What Exactly Has Gone Wrong at Zipcar – Is the UK Vehicle-Sharing Sector Finished?

A volunteer food project in Rotherhithe has provided hundreds of prepared dishes each week for the past two years to pensioners and vulnerable locals in southeast London. However, their operations have been thrown into disarray by the news that they will lose use of New Year’s Day.

The group had relied on Zipcar, the app-based vehicle rental service that allowed its fleet of vehicles via smartphone. The company sent shockwaves across London when it declared it would cease its UK operations from 1 January.

It will mean many helpers cannot collect food from the Felix Project, that collects surplus food from grocery stores, cafes and restaurants. Other options are less convenient, more expensive, or do not offer the same convenient access.

“The impact will be massively,” stated Vimal Pandya, the community kitchen’s founder. “My team and I are concerned by the operational hurdle we will face. Many groups like ours will face difficulties.”

“Knowing the reality, they are all worried and thinking: ‘How are we going to carry on?”

A Significant Setback for Urban Car-Sharing

These volunteers are part of more than half a million people in London registered as car club members, now potentially left without easy use to vehicles, avoiding the burden and cost of ownership. Most of those members were probably with Zipcar, which had a near-monopoly position in the city.

The planned closure, pending consultation with employees, is a big blow to hopes that car sharing in cities could cut the need for owning a car. Yet, some experts also suggested that Zipcar’s departure need not mean the demise for the idea in Britain.

The Potential of Shared Mobility

Shared vehicle use is valued by many urbanists and environmentalists as a way of mitigating the problems associated with vehicle ownership. Most cars sit as two-tonne dead weights on the side of the road for 95% of the time, using up space. They also require large carbon emissions to produce, and people without a vehicle tend to walk, cycle and take public transport more. That benefits cities – reducing congestion and pollution – and boosts people’s health through increased activity.

What Went Wrong?

The company started in 2000 before being bought by the US car rental group Avis Budget in 2013. Zipcar’s UK income barely registered compared with its parent company's total earnings, and a deficit that reached £11.7m in 2024 gave little incentive to continue.
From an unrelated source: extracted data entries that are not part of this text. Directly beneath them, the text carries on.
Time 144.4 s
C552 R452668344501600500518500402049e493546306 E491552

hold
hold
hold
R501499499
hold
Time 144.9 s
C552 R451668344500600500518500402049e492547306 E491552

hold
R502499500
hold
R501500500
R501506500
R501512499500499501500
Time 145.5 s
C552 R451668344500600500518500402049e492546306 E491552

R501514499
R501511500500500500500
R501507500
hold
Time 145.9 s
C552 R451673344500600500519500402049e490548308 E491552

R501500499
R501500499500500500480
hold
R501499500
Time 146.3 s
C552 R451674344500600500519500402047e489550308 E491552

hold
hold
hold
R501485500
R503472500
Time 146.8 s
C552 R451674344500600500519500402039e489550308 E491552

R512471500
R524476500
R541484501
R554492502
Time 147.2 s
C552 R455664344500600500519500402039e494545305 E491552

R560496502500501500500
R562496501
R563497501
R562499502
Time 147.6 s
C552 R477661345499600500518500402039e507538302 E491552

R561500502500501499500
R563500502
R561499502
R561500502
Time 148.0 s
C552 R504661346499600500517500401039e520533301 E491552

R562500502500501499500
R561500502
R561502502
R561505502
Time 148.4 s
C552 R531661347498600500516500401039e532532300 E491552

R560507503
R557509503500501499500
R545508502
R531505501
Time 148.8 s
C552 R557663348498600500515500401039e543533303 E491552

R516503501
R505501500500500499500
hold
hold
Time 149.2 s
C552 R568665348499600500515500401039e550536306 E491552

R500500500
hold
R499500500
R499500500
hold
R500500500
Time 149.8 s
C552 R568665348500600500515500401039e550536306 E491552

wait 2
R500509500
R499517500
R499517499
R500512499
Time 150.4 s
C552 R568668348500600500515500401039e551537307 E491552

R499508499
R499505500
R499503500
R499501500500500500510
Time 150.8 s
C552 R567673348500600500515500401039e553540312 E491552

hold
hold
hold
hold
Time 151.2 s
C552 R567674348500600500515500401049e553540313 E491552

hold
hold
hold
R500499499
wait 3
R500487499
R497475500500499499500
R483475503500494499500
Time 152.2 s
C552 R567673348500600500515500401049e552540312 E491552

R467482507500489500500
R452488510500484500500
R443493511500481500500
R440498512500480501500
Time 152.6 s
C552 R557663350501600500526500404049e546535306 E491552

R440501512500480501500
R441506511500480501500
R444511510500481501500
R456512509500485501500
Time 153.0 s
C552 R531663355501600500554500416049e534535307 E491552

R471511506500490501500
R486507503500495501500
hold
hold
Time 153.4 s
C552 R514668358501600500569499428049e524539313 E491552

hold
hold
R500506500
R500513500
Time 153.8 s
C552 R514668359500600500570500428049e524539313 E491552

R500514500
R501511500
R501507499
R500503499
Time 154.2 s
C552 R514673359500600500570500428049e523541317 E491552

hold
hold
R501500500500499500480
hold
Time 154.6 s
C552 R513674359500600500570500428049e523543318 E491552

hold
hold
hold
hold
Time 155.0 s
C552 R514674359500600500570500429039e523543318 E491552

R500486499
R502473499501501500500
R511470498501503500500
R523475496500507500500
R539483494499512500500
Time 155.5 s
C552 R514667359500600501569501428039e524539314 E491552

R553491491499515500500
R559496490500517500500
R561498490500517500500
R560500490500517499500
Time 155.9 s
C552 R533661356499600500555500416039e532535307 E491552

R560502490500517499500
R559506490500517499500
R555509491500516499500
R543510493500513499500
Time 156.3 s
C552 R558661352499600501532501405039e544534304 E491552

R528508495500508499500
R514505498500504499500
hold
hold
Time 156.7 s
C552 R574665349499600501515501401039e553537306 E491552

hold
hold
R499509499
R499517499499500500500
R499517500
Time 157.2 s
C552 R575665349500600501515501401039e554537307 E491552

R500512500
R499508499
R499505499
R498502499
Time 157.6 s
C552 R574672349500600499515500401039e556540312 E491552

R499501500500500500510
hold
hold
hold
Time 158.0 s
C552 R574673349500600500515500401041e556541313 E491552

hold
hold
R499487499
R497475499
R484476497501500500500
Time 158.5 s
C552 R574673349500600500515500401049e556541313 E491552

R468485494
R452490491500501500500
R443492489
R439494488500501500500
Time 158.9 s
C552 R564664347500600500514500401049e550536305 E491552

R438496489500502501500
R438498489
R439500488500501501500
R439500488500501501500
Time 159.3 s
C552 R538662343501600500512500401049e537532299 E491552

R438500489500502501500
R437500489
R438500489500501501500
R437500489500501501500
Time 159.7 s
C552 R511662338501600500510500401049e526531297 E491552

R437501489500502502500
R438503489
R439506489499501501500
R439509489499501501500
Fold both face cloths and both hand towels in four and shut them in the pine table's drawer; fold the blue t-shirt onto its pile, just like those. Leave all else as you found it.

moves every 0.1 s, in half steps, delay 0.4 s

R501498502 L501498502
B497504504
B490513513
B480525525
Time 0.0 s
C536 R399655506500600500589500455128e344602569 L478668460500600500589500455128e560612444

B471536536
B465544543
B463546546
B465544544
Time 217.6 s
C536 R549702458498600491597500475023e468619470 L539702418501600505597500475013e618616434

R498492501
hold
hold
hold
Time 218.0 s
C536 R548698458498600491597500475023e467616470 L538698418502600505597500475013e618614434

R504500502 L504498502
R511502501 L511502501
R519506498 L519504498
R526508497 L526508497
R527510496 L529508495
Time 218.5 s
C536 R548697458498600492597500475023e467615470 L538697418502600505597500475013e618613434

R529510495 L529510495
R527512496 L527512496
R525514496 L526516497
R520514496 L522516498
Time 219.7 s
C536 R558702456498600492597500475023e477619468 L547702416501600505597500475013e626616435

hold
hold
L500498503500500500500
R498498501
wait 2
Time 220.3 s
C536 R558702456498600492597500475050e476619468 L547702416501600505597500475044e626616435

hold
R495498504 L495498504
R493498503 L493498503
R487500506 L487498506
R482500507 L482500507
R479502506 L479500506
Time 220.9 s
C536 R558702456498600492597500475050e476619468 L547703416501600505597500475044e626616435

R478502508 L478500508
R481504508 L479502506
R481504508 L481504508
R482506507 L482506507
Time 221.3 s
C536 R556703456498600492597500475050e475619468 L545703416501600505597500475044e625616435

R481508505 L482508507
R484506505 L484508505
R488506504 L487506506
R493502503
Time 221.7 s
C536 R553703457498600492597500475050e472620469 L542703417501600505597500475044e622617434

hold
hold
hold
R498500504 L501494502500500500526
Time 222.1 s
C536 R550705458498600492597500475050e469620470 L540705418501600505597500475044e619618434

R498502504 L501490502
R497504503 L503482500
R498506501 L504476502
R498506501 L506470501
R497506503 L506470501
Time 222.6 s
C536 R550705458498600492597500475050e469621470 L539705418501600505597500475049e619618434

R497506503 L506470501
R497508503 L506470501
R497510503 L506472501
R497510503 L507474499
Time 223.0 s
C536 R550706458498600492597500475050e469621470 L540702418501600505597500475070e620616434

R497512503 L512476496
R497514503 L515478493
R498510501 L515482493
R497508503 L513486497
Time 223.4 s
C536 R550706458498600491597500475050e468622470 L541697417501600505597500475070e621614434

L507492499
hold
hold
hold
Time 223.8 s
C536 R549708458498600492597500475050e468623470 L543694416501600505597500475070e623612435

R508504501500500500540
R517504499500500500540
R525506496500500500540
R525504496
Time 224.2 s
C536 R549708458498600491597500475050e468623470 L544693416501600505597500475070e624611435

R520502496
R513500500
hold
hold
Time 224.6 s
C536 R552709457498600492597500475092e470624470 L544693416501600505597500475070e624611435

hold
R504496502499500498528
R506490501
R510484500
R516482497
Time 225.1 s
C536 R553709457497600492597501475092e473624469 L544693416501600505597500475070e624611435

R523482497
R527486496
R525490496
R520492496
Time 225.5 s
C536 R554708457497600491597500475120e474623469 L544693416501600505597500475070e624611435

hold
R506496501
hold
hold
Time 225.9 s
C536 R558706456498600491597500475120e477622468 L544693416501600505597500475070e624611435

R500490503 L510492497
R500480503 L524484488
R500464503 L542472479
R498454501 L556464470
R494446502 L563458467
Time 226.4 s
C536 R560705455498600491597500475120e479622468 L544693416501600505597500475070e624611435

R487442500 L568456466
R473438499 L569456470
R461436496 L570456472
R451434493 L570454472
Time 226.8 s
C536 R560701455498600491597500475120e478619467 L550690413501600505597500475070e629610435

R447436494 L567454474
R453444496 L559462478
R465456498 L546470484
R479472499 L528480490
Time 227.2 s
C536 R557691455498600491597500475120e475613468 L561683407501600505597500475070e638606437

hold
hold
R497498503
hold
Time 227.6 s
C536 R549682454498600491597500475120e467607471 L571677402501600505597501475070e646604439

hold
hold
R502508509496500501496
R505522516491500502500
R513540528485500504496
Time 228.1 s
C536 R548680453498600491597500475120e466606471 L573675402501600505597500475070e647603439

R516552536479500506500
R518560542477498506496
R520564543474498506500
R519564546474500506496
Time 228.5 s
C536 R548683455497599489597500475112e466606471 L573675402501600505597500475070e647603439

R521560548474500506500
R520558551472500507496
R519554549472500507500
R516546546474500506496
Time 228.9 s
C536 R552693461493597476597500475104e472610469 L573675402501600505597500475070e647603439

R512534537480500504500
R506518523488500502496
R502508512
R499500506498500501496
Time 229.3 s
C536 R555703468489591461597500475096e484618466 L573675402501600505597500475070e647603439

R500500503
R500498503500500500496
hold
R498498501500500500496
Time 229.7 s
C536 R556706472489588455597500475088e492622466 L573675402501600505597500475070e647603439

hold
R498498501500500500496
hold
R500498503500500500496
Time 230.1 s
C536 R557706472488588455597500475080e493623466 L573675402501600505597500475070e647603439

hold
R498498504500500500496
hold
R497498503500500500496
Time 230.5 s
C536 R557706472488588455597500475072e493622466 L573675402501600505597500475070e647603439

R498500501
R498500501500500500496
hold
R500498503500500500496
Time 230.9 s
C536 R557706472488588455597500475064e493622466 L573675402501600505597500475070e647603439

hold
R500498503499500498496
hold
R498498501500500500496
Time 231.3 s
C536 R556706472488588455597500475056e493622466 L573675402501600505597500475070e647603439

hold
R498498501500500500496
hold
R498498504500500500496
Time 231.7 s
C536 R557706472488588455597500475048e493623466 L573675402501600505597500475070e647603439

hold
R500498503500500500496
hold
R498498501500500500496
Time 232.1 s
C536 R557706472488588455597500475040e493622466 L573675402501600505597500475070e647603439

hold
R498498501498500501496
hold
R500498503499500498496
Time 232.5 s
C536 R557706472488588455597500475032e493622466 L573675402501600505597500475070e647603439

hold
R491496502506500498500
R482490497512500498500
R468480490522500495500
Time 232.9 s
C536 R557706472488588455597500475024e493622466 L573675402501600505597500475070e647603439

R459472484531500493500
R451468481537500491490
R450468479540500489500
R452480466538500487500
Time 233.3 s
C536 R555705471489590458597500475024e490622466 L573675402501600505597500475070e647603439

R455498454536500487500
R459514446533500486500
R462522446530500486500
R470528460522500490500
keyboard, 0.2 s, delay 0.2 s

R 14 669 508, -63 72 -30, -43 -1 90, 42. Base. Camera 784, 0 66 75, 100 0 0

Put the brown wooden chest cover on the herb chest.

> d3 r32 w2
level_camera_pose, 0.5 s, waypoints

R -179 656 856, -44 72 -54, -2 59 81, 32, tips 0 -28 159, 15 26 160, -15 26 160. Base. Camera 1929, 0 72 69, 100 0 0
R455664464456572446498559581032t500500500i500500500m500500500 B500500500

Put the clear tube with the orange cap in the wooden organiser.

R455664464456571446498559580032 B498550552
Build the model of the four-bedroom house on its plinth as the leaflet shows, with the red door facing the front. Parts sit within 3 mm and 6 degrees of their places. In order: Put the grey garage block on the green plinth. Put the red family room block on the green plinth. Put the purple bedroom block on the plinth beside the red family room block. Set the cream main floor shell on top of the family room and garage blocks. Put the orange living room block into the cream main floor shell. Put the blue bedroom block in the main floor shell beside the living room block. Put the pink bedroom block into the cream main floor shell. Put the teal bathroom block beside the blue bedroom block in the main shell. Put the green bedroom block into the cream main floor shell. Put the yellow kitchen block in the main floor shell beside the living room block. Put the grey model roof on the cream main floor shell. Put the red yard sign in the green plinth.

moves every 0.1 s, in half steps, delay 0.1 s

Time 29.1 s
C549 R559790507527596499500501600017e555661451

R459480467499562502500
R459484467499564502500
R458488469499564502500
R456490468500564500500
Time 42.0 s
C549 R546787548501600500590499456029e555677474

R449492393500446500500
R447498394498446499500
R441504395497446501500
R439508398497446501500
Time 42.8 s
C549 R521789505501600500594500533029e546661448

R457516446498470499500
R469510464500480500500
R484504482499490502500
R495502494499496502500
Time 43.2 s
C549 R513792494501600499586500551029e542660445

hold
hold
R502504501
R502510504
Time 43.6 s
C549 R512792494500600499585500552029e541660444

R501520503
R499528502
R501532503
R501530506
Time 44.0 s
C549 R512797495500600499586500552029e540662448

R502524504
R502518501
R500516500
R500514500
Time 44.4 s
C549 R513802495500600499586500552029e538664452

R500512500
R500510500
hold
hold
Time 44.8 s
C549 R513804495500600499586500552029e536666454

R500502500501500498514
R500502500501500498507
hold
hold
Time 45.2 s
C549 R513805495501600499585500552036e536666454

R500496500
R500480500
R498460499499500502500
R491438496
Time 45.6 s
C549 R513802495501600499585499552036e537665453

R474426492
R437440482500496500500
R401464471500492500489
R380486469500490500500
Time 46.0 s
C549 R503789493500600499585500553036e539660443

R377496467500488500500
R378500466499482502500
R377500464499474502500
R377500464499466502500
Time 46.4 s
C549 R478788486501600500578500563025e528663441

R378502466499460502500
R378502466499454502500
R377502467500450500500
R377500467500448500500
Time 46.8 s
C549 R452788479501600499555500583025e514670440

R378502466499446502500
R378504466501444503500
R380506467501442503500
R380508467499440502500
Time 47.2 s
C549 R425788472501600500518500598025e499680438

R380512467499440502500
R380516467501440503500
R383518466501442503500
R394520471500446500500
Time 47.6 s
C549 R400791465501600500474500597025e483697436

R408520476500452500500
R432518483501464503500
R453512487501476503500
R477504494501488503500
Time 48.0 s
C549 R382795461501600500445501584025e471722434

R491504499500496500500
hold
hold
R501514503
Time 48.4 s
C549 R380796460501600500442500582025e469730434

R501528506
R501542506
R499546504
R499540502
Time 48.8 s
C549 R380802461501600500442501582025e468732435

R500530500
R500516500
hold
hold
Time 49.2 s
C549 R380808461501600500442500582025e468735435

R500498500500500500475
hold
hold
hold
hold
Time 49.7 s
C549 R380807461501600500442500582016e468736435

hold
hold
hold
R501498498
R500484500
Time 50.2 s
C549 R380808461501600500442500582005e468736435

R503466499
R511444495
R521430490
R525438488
The parent company stated the closure is part of a “broader transformation across our international business, where we are taking targeted actions to streamline operations, enhance profitability”.

Zipcar’s most recent accounts said revenues had declined as drivers took less frequent, shorter trips. “These changes reflect the ongoing impact of the economic squeeze, which is dampening demand for non-essential services,” it said.

London's Unique Challenges

However, industry observers noted that London has specific problems that made it difficult for the company and its rivals to succeed.

  • Patchwork Policies: With numerous local councils, car-club operators face a mosaic of different procedures and prices that made it harder.
  • New Costs: The closure coincides with electric cars start paying London’s congestion charge, adding unavoidable costs.
  • Parking Permit Disparity: Residents in some boroughs pay just £63 for a annual electric car parking permit. A floating car club would pay over £1,100 per year, creating a major disincentive.

“We should literally be charged one-twentieth of a resident’s permit,” said Robert Schopen of Co Wheels. “We’re taking cars off the street. We’re putting less polluting cars in their place.”

Lessons from Abroad

Other European countries offer examples for London to follow. Germany enacted national car-sharing legislation in 2017, providing a unified system for parking, support and exemptions. Now, the country has several shared cars per 10,000 people, while France has 2.1 and Belgium has 6.3. The UK trails at 0.7.

“The evidence shows is that car sharing around the world, particularly on the continent, is growing,” said Bharath Devanathan of Invers.

He suggested authorities should start to treat car sharing as a form of mass transit, and integrate it with train and bus stations. He added that one unnamed client was looking at entering the London market: “Operators will fill this gap.”

The Future Landscape

The company’s competitors can be split into two camps:

  1. Fleet Operators: Which own or lease their own cars. Examples Denmark’s GreenMobility, France’s Free2Move, and Germany’s Miles Mobility.
  2. Person-to-Person Rentals: Which allow users to hire out their own vehicles via an app – similar to Airbnb for cars. Players include Britain’s Hiyacar and the US’s Getaround and Turo.

Turo, a US-headquartered P2P service, is already weighing up the UK gap. Rory Brimmer, its UK managing director, said there was a “big opportunity” to win more users. “There is a void that is going to need to be filled, because London still needs to move,” Brimmer said.

However, it could take some time for other players to establish themselves. In the meantime, more people may feel forced to buy cars, and others across London will be left without access.

For Rotherhithe community kitchen, the coming weeks will be a rush to find a solution. The logistical challenge caused by Zipcar’s exit highlights the wider implications of its departure on vital services and the future of shared mobility in the UK.

Jessica Hanson
Jessica Hanson

Lena is an environmental scientist passionate about sustainable energy solutions and green living.